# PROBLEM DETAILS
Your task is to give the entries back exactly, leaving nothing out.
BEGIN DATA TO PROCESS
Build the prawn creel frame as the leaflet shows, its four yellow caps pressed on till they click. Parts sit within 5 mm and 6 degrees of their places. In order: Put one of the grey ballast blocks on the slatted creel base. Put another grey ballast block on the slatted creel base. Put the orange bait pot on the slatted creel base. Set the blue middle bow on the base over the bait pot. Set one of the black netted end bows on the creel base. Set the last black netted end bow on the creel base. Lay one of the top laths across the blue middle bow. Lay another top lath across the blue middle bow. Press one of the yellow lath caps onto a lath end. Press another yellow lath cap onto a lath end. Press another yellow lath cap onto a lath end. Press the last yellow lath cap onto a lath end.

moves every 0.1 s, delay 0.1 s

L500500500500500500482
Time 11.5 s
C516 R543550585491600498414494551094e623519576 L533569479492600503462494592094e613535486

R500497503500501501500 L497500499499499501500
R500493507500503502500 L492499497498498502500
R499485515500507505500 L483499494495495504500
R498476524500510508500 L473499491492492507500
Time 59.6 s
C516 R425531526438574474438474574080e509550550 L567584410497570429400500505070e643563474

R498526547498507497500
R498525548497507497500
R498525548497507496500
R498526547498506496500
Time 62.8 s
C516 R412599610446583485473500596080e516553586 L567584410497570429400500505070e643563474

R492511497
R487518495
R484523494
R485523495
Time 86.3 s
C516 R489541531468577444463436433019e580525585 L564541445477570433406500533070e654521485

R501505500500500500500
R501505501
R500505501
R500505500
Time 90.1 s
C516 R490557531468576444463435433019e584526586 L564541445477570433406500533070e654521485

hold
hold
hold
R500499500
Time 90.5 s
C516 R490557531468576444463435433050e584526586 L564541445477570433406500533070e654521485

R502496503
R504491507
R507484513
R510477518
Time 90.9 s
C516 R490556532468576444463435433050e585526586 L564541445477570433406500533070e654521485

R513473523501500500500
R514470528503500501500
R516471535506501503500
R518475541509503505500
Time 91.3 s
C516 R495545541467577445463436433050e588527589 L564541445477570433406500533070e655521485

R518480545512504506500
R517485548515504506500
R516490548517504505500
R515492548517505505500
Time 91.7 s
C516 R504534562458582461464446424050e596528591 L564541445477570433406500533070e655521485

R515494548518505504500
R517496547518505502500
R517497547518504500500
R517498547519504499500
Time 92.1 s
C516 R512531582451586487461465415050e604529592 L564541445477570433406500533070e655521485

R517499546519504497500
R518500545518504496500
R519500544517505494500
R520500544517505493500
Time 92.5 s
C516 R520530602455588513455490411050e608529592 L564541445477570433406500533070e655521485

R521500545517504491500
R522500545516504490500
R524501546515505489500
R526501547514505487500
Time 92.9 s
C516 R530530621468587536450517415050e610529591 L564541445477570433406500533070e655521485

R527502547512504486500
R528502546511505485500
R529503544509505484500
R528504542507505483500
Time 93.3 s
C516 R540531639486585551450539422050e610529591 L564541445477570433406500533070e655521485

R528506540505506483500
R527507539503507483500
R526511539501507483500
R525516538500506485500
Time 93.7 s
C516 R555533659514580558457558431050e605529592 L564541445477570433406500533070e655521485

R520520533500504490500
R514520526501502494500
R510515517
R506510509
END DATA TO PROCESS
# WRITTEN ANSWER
Build the prawn creel frame as the leaflet shows, its four yellow caps pressed on till they click. Parts sit within 5 mm and 6 degrees of their places. In order: Put one of the grey ballast blocks on the slatted creel base. Put another grey ballast block on the slatted creel base. Put the orange bait pot on the slatted creel base. Set the blue middle bow on the base over the bait pot. Set one of the black netted end bows on the creel base. Set the last black netted end bow on the creel base. Lay one of the top laths across the blue middle bow. Lay another top lath across the blue middle bow. Press one of the yellow lath caps onto a lath end. Press another yellow lath cap onto a lath end. Press another yellow lath cap onto a lath end. Press the last yellow lath cap onto a lath end.

moves every 0.1 s, delay 0.1 s

L500500500500500500482
Time 11.5 s
C516 R543550585491600498414494551094e623519576 L533569479492600503462494592094e613535486

R500497503500501501500 L497500499499499501500
R500493507500503502500 L492499497498498502500
R499485515500507505500 L483499494495495504500
R498476524500510508500 L473499491492492507500
Time 59.6 s
C516 R425531526438574474438474574080e509550550 L567584410497570429400500505070e643563474

R498526547498507497500
R498525548497507497500
R498525548497507496500
R498526547498506496500
Time 62.8 s
C516 R412599610446583485473500596080e516553586 L567584410497570429400500505070e643563474

R492511497
R487518495
R484523494
R485523495
Time 86.3 s
C516 R489541531468577444463436433019e580525585 L564541445477570433406500533070e654521485

R501505500500500500500
R501505501
R500505501
R500505500
Time 90.1 s
C516 R490557531468576444463435433019e584526586 L564541445477570433406500533070e654521485

hold
hold
hold
R500499500
Time 90.5 s
C516 R490557531468576444463435433050e584526586 L564541445477570433406500533070e654521485

R502496503
R504491507
R507484513
R510477518
Time 90.9 s
C516 R490556532468576444463435433050e585526586 L564541445477570433406500533070e654521485

R513473523501500500500
R514470528503500501500
R516471535506501503500
R518475541509503505500
Time 91.3 s
C516 R495545541467577445463436433050e588527589 L564541445477570433406500533070e655521485

R518480545512504506500
R517485548515504506500
R516490548517504505500
R515492548517505505500
Time 91.7 s
C516 R504534562458582461464446424050e596528591 L564541445477570433406500533070e655521485

R515494548518505504500
R517496547518505502500
R517497547518504500500
R517498547519504499500
Time 92.1 s
C516 R512531582451586487461465415050e604529592 L564541445477570433406500533070e655521485

R517499546519504497500
R518500545518504496500
R519500544517505494500
R520500544517505493500
Time 92.5 s
C516 R520530602455588513455490411050e608529592 L564541445477570433406500533070e655521485

R521500545517504491500
R522500545516504490500
R524501546515505489500
R526501547514505487500
Time 92.9 s
C516 R530530621468587536450517415050e610529591 L564541445477570433406500533070e655521485

R527502547512504486500
R528502546511505485500
R529503544509505484500
R528504542507505483500
Time 93.3 s
C516 R540531639486585551450539422050e610529591 L564541445477570433406500533070e655521485

R528506540505506483500
R527507539503507483500
R526511539501507483500
R525516538500506485500
Time 93.7 s
C516 R555533659514580558457558431050e605529592 L564541445477570433406500533070e655521485

R520520533500504490500
R514520526501502494500
R510515517
R506510509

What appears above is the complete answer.